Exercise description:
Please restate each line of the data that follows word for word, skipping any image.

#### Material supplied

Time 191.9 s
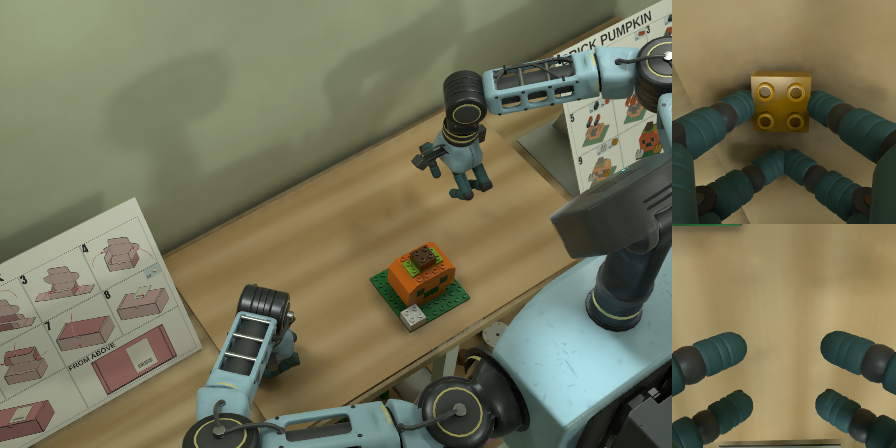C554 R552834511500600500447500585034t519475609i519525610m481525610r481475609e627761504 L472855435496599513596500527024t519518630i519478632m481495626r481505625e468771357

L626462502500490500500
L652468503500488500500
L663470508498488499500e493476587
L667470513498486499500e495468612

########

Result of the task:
Time 191.9 s
C554 R552834511500600500447500585034t519475609i519525610m481525610r481475609e627761504 L472855435496599513596500527024t519518630i519478632m481495626r481505625e468771357

L626462502500490500500
L652468503500488500500
L663470508498488499500e493476587
L667470513498486499500e495468612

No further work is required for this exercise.